Model Management on Hybrid Manager v1.4.0 (LTS)

Purpose and Benefits

Model management within Hybrid Manager provides centralized governance and deployment capabilities for AI models running on your Kubernetes infrastructure. This system enables organizations to maintain complete control over their AI capabilities while leveraging enterprise-grade Model Serving infrastructure.

The integration addresses critical requirements for organizations deploying AI at scale: model governance through approved registries, scalable inference serving with GPU acceleration, and unified management through Hybrid Manager's control plane. By running models within your controlled infrastructure, you maintain data sovereignty while accessing state-of-the-art AI capabilities.

Core Concepts

Model Library

The Model Library serves as your centralized governance system for AI model images. Operating within Hybrid Manager's Asset Library infrastructure, it provides a curated view of validated models ready for production deployment.

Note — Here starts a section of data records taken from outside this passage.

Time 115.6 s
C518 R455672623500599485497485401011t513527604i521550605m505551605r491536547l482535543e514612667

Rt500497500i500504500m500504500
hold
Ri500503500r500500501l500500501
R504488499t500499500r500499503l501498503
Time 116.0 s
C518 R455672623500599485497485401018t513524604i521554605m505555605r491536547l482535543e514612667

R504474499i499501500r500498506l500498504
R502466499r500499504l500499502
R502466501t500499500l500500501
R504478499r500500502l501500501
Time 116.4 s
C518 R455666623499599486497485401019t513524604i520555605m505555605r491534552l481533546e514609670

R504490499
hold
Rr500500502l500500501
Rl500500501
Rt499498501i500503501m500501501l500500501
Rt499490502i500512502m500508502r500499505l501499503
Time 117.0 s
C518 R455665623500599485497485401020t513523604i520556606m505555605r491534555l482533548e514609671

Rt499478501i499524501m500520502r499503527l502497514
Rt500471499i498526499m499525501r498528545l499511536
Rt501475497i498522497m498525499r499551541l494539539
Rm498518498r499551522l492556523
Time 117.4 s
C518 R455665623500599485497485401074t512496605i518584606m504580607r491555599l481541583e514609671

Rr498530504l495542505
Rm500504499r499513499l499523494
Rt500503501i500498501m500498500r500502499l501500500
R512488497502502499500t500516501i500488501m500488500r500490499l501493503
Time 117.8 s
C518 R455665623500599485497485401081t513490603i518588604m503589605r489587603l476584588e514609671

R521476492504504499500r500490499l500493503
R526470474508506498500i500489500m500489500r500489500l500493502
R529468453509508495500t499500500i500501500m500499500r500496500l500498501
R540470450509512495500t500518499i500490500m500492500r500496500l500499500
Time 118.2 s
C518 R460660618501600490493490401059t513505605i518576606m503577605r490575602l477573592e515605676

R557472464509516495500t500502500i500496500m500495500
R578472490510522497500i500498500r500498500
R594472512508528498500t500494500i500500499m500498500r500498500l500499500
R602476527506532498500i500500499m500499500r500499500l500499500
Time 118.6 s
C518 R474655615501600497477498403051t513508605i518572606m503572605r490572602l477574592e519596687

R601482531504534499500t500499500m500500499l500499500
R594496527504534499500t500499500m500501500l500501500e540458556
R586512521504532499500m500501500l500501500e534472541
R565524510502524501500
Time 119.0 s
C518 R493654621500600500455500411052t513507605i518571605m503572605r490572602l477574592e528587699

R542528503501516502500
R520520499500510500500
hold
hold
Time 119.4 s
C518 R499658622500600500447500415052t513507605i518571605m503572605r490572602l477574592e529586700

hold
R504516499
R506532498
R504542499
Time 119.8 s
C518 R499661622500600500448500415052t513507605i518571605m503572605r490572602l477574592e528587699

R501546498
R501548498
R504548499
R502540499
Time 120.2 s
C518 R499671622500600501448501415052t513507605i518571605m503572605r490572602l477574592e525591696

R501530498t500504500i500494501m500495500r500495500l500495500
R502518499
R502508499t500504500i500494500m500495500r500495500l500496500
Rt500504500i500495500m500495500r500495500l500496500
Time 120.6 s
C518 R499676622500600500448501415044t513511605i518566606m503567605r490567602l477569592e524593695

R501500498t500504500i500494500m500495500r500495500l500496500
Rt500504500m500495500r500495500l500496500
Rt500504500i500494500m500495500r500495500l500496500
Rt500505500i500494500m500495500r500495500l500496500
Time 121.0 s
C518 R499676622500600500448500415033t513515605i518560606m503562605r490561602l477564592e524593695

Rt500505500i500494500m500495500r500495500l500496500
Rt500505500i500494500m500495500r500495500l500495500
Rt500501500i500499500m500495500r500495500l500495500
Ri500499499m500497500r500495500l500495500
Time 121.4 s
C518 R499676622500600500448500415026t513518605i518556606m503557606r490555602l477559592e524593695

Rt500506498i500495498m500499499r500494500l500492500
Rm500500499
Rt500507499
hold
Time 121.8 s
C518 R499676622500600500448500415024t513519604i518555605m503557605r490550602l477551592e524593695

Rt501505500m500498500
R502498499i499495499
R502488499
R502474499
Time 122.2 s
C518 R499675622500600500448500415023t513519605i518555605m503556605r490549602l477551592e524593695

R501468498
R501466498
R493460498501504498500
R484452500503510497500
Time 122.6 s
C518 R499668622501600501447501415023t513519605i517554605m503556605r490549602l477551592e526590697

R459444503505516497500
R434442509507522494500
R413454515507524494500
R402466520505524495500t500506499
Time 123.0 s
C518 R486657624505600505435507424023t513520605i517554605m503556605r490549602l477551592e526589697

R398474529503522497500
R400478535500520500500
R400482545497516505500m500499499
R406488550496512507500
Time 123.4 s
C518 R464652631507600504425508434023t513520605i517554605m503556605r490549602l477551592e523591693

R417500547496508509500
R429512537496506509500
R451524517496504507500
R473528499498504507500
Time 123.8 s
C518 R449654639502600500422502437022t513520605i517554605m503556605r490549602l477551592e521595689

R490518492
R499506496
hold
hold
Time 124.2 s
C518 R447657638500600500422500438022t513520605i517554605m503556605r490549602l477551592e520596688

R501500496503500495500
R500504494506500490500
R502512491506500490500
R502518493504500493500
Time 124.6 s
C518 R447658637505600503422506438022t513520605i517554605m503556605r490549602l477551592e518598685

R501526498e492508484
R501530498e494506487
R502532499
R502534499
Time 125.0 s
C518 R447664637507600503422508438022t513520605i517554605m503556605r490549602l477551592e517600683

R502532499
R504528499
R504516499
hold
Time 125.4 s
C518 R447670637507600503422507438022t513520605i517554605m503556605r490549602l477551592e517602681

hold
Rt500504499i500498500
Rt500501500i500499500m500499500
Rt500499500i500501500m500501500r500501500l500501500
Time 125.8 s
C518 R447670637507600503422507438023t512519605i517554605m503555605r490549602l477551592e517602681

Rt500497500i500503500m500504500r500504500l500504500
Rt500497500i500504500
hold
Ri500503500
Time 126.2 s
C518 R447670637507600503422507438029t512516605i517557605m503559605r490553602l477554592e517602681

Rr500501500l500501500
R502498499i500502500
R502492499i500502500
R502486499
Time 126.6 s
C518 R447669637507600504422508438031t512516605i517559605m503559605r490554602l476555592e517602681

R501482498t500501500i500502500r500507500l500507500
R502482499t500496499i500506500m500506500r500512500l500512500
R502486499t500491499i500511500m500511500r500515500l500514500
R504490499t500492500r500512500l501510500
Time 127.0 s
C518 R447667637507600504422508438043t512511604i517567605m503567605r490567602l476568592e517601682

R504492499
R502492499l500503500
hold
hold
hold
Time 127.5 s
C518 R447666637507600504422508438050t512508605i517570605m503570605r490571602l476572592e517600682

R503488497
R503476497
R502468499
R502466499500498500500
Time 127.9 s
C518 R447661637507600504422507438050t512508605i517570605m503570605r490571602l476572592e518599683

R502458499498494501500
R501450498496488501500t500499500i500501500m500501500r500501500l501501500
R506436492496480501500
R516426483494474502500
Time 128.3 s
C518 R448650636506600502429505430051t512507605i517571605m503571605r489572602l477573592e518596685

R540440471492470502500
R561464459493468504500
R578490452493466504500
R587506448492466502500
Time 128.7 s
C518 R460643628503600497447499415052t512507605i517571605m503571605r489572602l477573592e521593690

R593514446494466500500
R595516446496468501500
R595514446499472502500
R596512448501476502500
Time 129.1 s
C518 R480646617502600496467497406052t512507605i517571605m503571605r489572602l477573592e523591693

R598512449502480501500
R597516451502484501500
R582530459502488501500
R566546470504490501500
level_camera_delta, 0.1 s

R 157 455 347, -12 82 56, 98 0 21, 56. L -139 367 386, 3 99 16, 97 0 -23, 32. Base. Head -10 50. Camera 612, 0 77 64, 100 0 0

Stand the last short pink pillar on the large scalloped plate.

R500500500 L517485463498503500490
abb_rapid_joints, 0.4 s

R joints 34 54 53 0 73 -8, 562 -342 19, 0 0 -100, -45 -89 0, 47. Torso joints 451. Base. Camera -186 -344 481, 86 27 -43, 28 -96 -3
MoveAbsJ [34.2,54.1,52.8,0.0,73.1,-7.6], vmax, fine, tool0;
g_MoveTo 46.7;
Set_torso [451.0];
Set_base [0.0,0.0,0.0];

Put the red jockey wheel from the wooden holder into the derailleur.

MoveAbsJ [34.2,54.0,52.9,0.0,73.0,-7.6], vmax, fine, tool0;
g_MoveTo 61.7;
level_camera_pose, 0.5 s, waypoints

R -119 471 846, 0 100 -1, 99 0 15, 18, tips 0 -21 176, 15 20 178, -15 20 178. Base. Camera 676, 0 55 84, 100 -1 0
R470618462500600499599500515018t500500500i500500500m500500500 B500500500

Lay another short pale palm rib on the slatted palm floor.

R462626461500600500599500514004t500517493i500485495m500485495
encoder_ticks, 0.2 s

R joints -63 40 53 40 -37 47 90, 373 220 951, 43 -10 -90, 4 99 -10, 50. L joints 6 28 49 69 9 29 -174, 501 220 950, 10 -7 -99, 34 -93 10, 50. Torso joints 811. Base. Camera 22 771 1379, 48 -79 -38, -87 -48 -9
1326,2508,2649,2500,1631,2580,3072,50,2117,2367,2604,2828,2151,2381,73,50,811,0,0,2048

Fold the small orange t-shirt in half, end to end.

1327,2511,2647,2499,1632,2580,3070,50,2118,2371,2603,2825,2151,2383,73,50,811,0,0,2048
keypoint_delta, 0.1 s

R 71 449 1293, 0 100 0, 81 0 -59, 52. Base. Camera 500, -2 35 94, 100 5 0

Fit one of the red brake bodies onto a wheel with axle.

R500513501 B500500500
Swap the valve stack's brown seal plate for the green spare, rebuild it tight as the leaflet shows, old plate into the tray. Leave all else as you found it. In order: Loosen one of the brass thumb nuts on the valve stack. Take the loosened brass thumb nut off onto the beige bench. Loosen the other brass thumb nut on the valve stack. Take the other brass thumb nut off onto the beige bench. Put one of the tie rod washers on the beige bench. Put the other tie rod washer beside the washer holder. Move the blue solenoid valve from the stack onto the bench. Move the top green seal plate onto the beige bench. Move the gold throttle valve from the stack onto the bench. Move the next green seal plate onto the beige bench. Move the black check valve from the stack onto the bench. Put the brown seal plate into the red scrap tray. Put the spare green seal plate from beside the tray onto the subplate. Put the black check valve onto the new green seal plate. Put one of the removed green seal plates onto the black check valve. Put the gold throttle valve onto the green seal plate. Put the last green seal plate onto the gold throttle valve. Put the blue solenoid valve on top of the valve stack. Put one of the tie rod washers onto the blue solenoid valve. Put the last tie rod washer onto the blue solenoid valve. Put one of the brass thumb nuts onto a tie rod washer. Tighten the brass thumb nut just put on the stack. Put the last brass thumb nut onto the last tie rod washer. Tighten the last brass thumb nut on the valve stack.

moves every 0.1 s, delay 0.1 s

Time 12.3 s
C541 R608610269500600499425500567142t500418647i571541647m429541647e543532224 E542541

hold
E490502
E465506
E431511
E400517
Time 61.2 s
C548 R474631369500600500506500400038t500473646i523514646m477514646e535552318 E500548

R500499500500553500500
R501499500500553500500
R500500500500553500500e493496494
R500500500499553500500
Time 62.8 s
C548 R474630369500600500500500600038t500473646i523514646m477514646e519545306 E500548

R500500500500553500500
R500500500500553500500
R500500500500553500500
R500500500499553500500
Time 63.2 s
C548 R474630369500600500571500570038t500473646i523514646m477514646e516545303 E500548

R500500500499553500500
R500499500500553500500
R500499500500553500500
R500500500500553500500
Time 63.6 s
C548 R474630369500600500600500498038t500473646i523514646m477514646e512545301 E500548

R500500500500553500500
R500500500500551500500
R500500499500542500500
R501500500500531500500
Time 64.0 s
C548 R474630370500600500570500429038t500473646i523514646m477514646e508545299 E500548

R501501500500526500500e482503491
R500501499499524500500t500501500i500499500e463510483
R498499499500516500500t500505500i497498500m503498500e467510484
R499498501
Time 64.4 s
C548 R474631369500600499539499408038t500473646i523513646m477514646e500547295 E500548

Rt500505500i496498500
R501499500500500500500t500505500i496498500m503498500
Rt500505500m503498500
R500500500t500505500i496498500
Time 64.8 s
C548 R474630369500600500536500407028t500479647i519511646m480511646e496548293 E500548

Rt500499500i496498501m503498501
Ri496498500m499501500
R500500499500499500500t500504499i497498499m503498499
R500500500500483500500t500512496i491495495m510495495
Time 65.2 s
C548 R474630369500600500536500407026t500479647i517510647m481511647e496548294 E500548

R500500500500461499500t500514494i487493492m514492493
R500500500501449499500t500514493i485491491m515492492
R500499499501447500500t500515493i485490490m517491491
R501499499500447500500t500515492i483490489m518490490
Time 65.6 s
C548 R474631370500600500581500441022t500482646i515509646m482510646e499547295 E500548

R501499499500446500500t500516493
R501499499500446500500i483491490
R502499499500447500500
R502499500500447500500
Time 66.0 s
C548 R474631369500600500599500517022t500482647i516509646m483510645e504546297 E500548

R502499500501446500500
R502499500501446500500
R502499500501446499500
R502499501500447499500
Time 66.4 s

The library implements multi-stage governance:

  • Automated synchronization from trusted container registries
  • Security scanning and vulnerability assessment
  • Approval workflows based on organizational policies
  • Metadata management for versioning and documentation

Models in the library power all Agent Factory capabilities including Langflow flows, Pipeline Designer knowledge bases, and custom inference applications. Only models validated through the library's governance framework can reach production environments.

Model Serving

Model Serving transforms approved models into scalable inference endpoints using KServe within your Kubernetes clusters. This infrastructure provides production-grade model deployment with automatic scaling, health management, and resource optimization.

Key serving capabilities include:

  • InferenceService resources that define deployed model endpoints
  • ServingRuntime configurations optimized for different model frameworks
  • GPU allocation and scheduling for high-performance inference — see GPU recommendations
  • Internal and external endpoint access with authentication

Management Interface

Hybrid Manager provides unified management through its web console, abstracting Kubernetes complexity while maintaining full configurability. The interface enables:

  • Visual workflows for model deployment from library to serving
  • Resource allocation and scaling configuration
  • Monitoring dashboards for inference metrics and GPU utilization
  • Access control and endpoint management

Implementation Workflow

Model Registration

Organizations begin by configuring repository connections to trusted model sources. The Model Library synchronizes with external registries based on defined rules, automatically discovering and validating new model versions.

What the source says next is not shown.